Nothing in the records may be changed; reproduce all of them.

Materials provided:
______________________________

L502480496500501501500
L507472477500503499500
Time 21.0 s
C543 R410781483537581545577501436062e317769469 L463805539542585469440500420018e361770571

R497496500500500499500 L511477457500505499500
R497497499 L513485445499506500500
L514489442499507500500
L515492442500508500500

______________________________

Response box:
L502480496500501501500
L507472477500503499500
Time 21.0 s
C543 R410781483537581545577501436062e317769469 L463805539542585469440500420018e361770571

R497496500500500499500 L511477457500505499500
R497497499 L513485445499506500500
L514489442499507500500
L515492442500508500500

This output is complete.